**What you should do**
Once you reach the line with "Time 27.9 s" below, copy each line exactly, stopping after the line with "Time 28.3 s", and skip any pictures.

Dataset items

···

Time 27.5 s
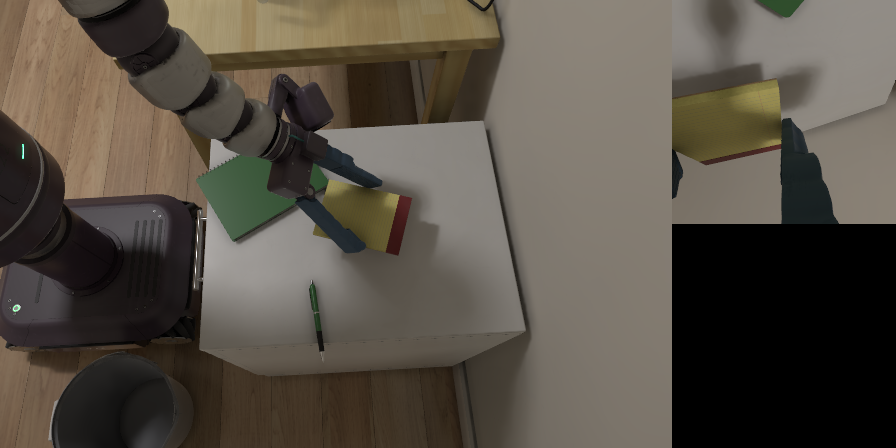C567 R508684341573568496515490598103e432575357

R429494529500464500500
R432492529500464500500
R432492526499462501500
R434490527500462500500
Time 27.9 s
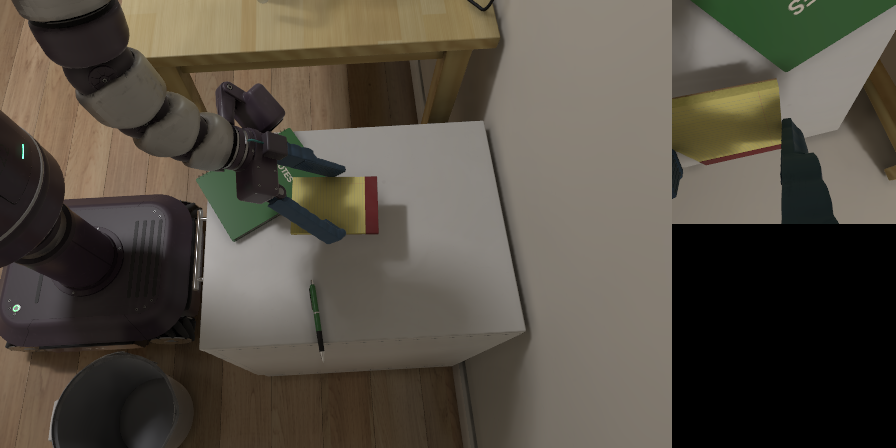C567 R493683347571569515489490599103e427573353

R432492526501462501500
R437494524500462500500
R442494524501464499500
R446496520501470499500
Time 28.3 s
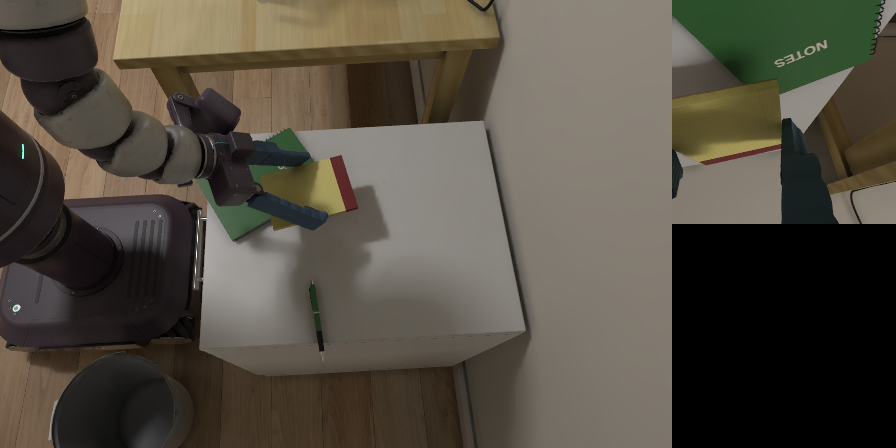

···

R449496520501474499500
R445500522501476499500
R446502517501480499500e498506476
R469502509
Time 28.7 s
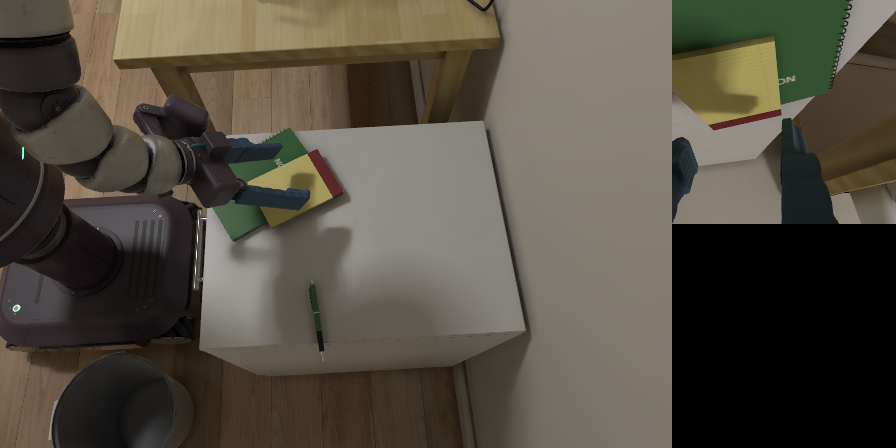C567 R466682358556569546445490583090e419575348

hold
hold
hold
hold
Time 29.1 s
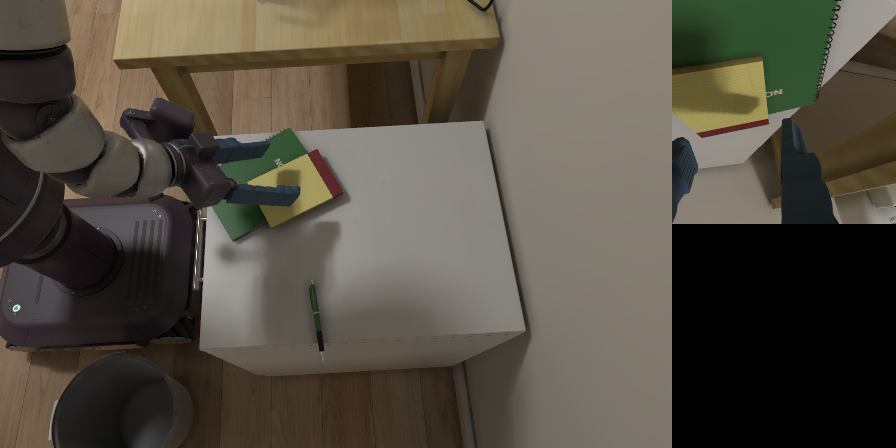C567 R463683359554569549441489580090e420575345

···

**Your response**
Time 27.9 s
C567 R493683347571569515489490599103e427573353

R432492526501462501500
R437494524500462500500
R442494524501464499500
R446496520501470499500
Time 28.3 s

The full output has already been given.